L’Avocat général de l’UE propose que les moteurs de recherche limitent le droit à l’oubli à l’Europe

Publié par Simon Taquet le janvier 11, 2019 | Maj le janvier 11, 2019

L’avocat général de la Cour de justice de l’Union européenne (TUE) Maciej Szpunar a défendu ce jeudi que les moteurs de recherche Internet tels que Google peuvent limiter ce que l’on appelle le droit à oublier au bloc UE, donnant ainsi raison à la signature des Américains devant les autorités françaises.

Les conclusions de l’avocat

Les conclusions de l’avocat ne sont pas contraignantes pour le jugement futur du tribunal basé à Luxembourg, mais les juges européens ont tendance à suivre les arguments des avocats généraux dans la plupart des cas.

Szpunar a ainsi répondu au Conseil d’Etat de France, qui a posé au TUE un certain nombre de questions préjudicielles relatives à une affaire dans laquelle la Commission nationale de l’informatique et des libertés (CNIL) a demandé à Google de supprimer de la liste des résultats d’une recherche basée sur le nom d’une personne physique les liens renvoyant vers une série de pages et d’appliquer cette suppression à toutes les extensions de nom de domaine dans son moteur de recherche.

Google s’est toutefois limité à supprimer les liens des résultats affichés en réponse aux recherches effectuées à partir des noms de domaine correspondant aux extensions de son moteur de recherche dans les États membres de l’UE. Par ailleurs, la CNIL a jugé insuffisante la proposition de Google d’éliminer la possibilité d’accéder aux résultats controversés d’une IP située dans le pays de résidence de la personne concernée, quelle que soit la taille du moteur de recherche.

En conséquent

En conséquence, les autorités françaises ont imposé à Google une amende de 100 000 euros, que le géant technologique a portée devant le Conseil d’Etat français.

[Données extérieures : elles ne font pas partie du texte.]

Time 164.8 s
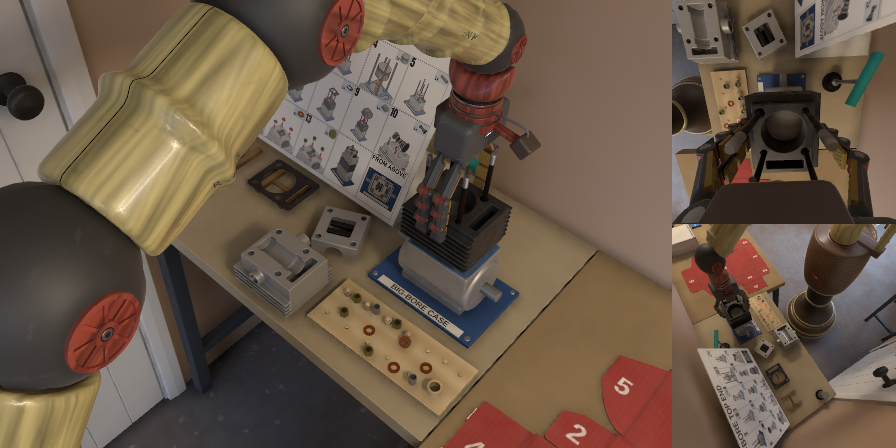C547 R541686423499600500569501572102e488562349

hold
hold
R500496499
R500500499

Dans ses conclusions, Szpunar souligne que les demandes de recherche provenant de l’extérieur du territoire de l’UE ne devraient pas être affectées par la suppression des références, de sorte qu’il n’est pas favorable à ce que ce droit d’oublier soit interprété de manière si large qu’il produise des effets au-delà des frontières du bloc UE.

L’avocat général ajoute que le droit fondamental à oublier et l’intérêt légitime du public à accéder aux informations demandées doivent être pesés. Dans ce contexte, il fait valoir qu’avec une déréférencement global, les autorités communautaires “ne seraient pas en mesure de définir et de déterminer le droit de recevoir des informations et encore moins de les mettre en balance avec d’autres droits fondamentaux, tels que la protection des données et la vie privée.

Il propose donc que l’AUT déclare qu’un gestionnaire de moteur de recherche “n’est pas obligé de déréférencer tous les noms de domaine dans son moteur de recherche afin que les liens controversés n’apparaissent plus où que la recherche soit lancée.

Toutefois, elle souligne qu’une fois le droit à l’oubli établi, les moteurs de recherche doivent prendre toutes les mesures nécessaires pour assurer une suppression “effective et complète” des résultats controversés sur le territoire de l’UE d’une PI située dans un des États membres, quel que soit le nom de domaine utilisé par l’utilisateur Internet.